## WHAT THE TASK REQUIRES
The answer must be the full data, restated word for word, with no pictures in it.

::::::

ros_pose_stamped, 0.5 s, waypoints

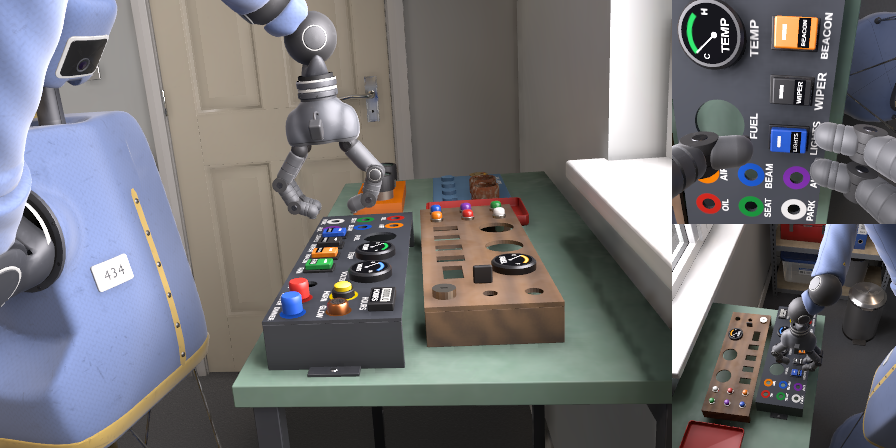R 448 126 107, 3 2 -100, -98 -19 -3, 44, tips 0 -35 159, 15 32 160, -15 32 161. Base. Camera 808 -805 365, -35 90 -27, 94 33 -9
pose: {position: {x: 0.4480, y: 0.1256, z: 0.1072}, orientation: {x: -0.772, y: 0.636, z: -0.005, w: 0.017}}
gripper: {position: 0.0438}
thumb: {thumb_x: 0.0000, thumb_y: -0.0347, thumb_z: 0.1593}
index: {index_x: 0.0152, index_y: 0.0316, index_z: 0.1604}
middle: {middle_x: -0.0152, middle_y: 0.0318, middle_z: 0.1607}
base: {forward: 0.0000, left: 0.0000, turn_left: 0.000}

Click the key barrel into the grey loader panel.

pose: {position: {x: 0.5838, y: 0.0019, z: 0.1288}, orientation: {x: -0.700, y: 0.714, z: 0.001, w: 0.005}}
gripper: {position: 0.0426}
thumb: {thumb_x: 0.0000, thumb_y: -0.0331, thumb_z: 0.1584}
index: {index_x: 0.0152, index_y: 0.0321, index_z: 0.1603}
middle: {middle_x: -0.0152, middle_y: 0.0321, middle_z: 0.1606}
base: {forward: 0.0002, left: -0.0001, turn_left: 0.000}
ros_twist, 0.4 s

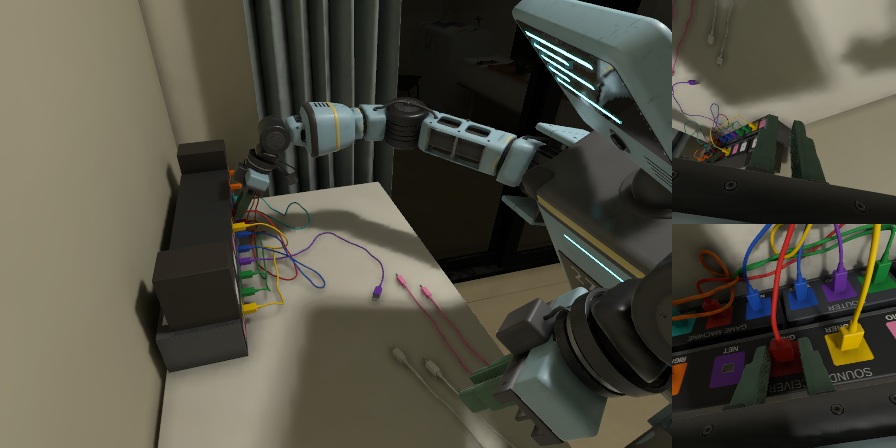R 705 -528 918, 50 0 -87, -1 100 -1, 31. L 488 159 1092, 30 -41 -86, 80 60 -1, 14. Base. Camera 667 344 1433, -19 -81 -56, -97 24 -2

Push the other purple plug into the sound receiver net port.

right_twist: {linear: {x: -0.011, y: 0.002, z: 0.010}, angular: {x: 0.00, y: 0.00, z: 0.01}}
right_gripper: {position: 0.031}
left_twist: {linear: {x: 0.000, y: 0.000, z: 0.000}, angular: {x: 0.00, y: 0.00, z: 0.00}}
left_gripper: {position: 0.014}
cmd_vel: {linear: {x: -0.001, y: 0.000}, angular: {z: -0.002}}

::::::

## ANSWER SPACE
ros_pose_stamped, 0.5 s, waypoints

R 448 126 107, 3 2 -100, -98 -19 -3, 44, tips 0 -35 159, 15 32 160, -15 32 161. Base. Camera 808 -805 365, -35 90 -27, 94 33 -9
pose: {position: {x: 0.4480, y: 0.1256, z: 0.1072}, orientation: {x: -0.772, y: 0.636, z: -0.005, w: 0.017}}
gripper: {position: 0.0438}
thumb: {thumb_x: 0.0000, thumb_y: -0.0347, thumb_z: 0.1593}
index: {index_x: 0.0152, index_y: 0.0316, index_z: 0.1604}
middle: {middle_x: -0.0152, middle_y: 0.0318, middle_z: 0.1607}
base: {forward: 0.0000, left: 0.0000, turn_left: 0.000}

Click the key barrel into the grey loader panel.

pose: {position: {x: 0.5838, y: 0.0019, z: 0.1288}, orientation: {x: -0.700, y: 0.714, z: 0.001, w: 0.005}}
gripper: {position: 0.0426}
thumb: {thumb_x: 0.0000, thumb_y: -0.0331, thumb_z: 0.1584}
index: {index_x: 0.0152, index_y: 0.0321, index_z: 0.1603}
middle: {middle_x: -0.0152, middle_y: 0.0321, middle_z: 0.1606}
base: {forward: 0.0002, left: -0.0001, turn_left: 0.000}
ros_twist, 0.4 s

R 705 -528 918, 50 0 -87, -1 100 -1, 31. L 488 159 1092, 30 -41 -86, 80 60 -1, 14. Base. Camera 667 344 1433, -19 -81 -56, -97 24 -2

Push the other purple plug into the sound receiver net port.

right_twist: {linear: {x: -0.011, y: 0.002, z: 0.010}, angular: {x: 0.00, y: 0.00, z: 0.01}}
right_gripper: {position: 0.031}
left_twist: {linear: {x: 0.000, y: 0.000, z: 0.000}, angular: {x: 0.00, y: 0.00, z: 0.00}}
left_gripper: {position: 0.014}
cmd_vel: {linear: {x: -0.001, y: 0.000}, angular: {z: -0.002}}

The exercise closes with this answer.